Greg Monteleone knocked on the open door. Today he was wearing a peanut-butter-brown shirt with a strawberry-red button-down collar, and he looked as though a jokester had set the controls wrong on a color TV. “Letter for you, Vince. Looks like you’ve been invited to something ritzy.”
He handed Cardozo a heavy cream vellum envelope. Cardozo’s name and work address were neatly penned in ballpoint block letters across the front. A return address had been engraved on the back: 34½ East 69th Street. There was no sender’s name.
Cardozo opened it. Holding the page by a corner, he drew out a sheet of St. Andrew’s Episcopal Church letterhead.
He read it over quickly. An electric current rippled the hairs on his neck. The two lines of block letters had been printed by the same hand and pen as the address.
The murdered runaways are in the shoe box in the rector’s desk.
There was no signature.
His eyes glided up to meet Ellie’s. He handed her the note.
She read with a sort of understated frown, not giving it much voltage. She was silent for a moment. She walked to the window. Morning light slanted through.
She looked back at him. He could feel the weight of her skepticism.
“When was it postmarked?” she said.
He turned the envelope over. “Yesterday.”
“That was the day after the 911 call. Do you recognize the handwriting?”
“Not offhand. I doubt the writer wanted me to.” Cardozo opened the lower left-hand drawer of his desk. “It could be a malicious joke, but just to make life tough, let’s assume it’s not.” He brought out Father Joe’s shoe box of talent and dropped it to his desk top. A leaden thump resonated.
“Vince, your desk is a mess.” Ellie pulled the straight-backed chair over. She sat down, legs primly crossed, and went to work moving piles of paper, stacking them into higher piles, clearing space.
“You want some coffee?” he said.
She nodded. “I’ll need it.”
Two minutes later, Cardozo brought two styrofoam cups from the squad room and handed one to Ellie. He nudged the door shut with his heel.

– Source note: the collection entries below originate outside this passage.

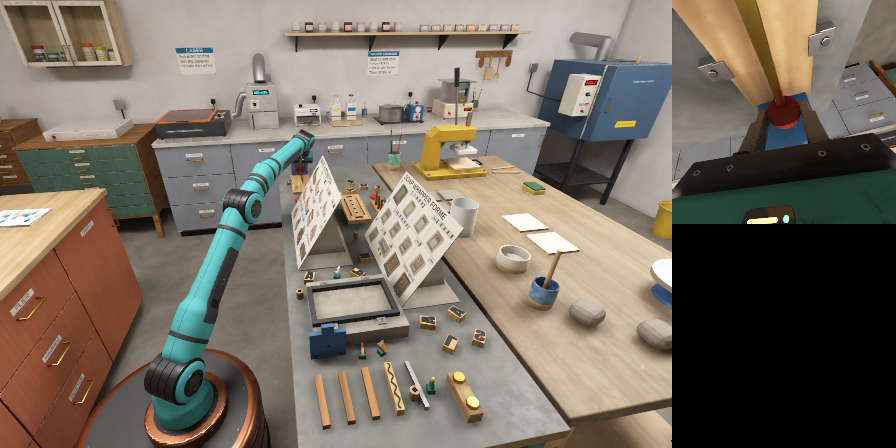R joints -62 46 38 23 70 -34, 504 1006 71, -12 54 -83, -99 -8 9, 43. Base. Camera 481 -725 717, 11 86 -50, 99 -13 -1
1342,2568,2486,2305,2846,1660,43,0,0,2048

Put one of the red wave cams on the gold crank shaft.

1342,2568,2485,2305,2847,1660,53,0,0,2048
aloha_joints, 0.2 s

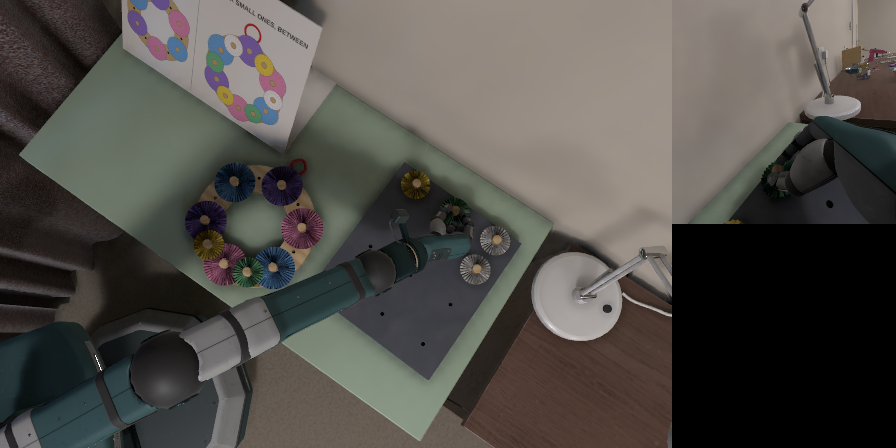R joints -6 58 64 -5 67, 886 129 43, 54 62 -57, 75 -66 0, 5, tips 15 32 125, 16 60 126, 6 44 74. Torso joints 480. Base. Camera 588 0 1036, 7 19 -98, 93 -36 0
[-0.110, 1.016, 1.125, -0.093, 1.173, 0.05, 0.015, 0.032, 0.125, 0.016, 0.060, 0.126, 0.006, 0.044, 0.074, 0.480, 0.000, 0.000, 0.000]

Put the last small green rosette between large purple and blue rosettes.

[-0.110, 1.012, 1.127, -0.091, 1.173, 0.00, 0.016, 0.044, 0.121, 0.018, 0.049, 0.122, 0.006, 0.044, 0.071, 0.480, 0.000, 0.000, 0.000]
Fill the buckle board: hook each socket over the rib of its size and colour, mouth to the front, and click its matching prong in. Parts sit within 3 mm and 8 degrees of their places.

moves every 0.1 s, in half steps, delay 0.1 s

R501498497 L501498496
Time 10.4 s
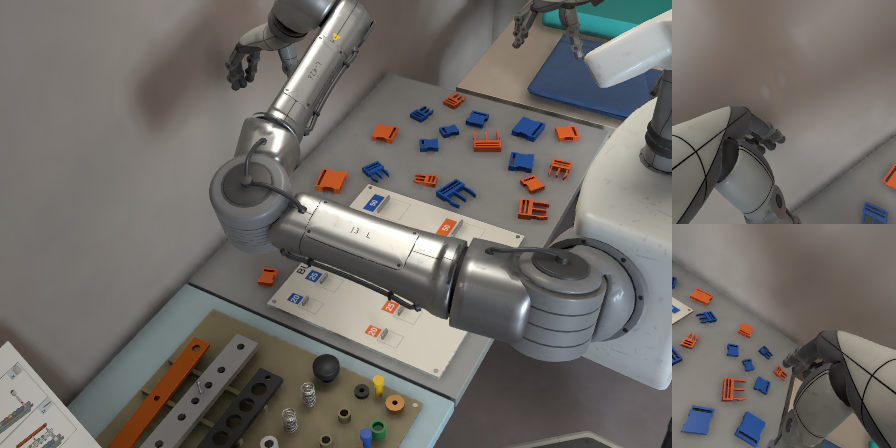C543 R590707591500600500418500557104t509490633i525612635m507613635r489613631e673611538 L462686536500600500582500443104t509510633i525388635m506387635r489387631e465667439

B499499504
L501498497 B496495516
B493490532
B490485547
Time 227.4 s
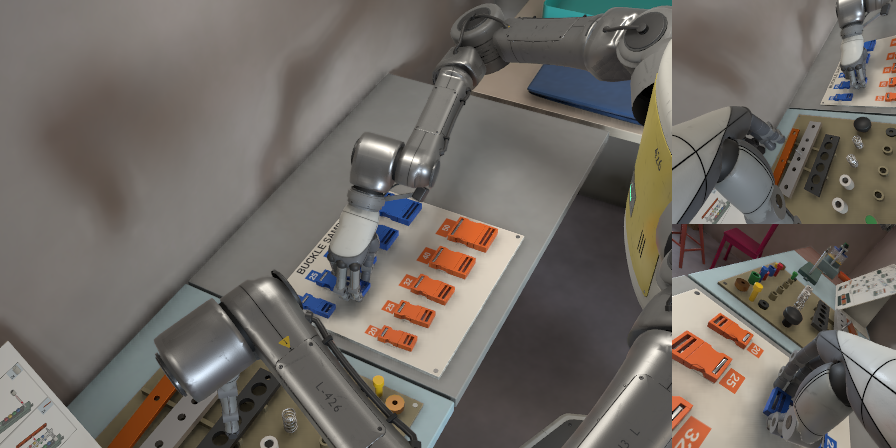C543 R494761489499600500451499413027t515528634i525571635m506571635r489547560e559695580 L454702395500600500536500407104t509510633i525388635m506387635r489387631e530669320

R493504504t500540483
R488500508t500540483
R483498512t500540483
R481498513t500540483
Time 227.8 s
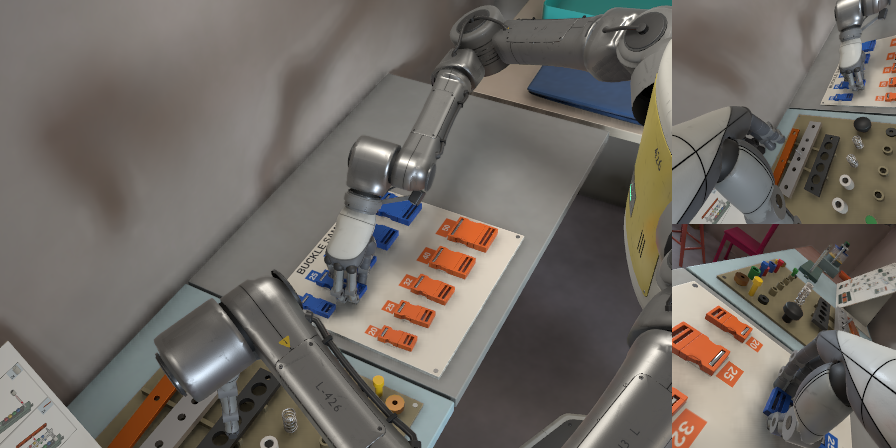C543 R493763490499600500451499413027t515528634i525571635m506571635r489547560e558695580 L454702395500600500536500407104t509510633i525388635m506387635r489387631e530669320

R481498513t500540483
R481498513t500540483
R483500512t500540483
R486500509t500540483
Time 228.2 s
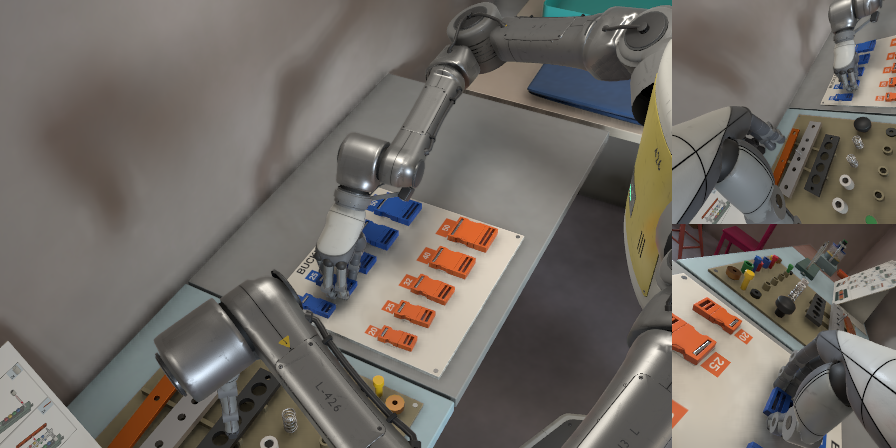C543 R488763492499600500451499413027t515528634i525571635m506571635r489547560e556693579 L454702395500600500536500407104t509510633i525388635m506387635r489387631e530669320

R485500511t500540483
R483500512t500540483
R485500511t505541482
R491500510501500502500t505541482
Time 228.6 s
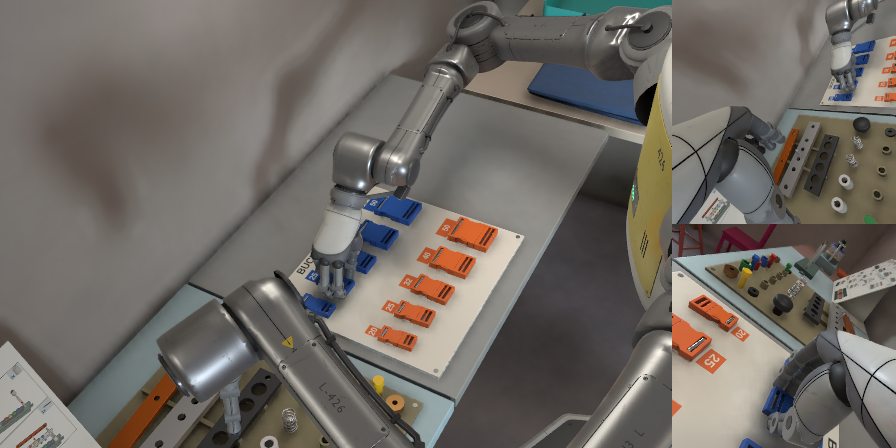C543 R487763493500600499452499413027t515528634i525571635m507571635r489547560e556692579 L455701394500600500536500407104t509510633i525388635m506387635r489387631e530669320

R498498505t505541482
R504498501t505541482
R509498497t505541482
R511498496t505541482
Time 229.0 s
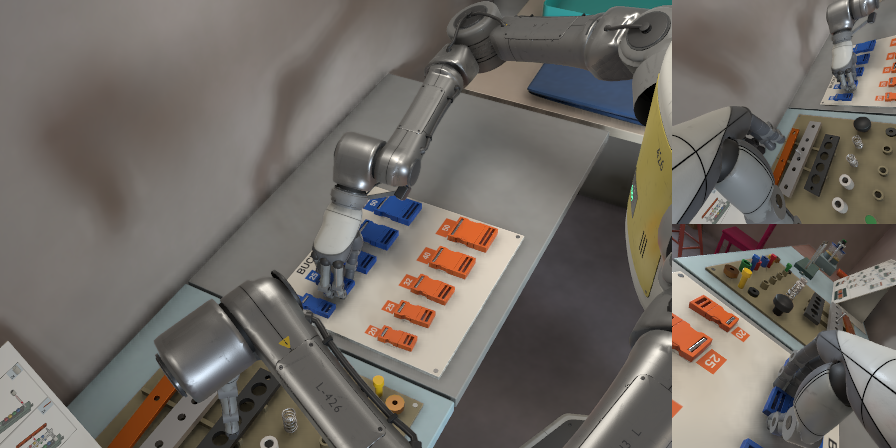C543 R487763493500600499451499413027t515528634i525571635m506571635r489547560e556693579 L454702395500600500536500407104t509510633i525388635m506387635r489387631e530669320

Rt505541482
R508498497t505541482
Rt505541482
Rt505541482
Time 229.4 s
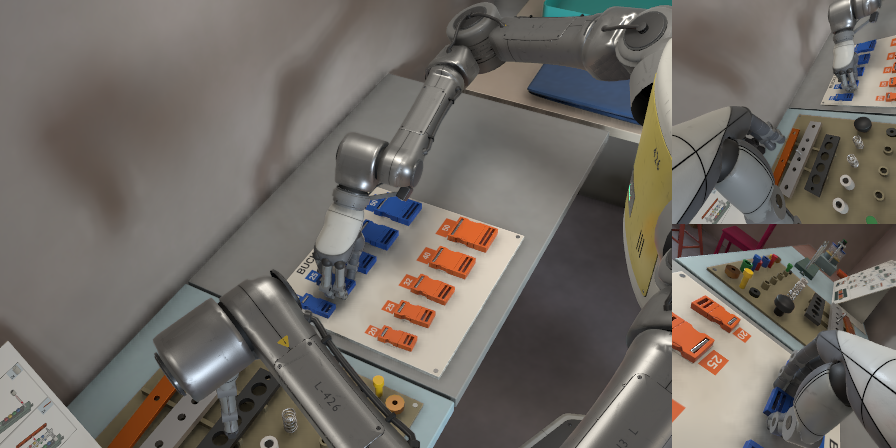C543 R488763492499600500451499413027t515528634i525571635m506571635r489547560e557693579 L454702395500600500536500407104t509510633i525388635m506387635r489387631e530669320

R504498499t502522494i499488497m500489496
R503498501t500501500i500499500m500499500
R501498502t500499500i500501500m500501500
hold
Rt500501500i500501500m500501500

“Those are yours.” She had arranged the talent photos in two piles. “M through Z.”
Cardozo dropped into his swivel chair. M was Marie MacDonald, a freckled kid in time-warp pigtails who looked like an MGM child starlet. Her bio, phone number, and address were paper-clipped to the photo on a neatly word-processed page.
N was Tommy Nutter.
He had reached Q, Lily Anne Quinn, when he heard Ellie make a surprised sound. He couldn’t tell if it was the photo in her right hand or the coffee in her left that had startled her.
His first taste told him it was the coffee. “Sorry. Glen said it was fresh.”
“Sure it was, last week.” She set down the cup. “This one’s out of alphabetical order. And she doesn’t have a bio.”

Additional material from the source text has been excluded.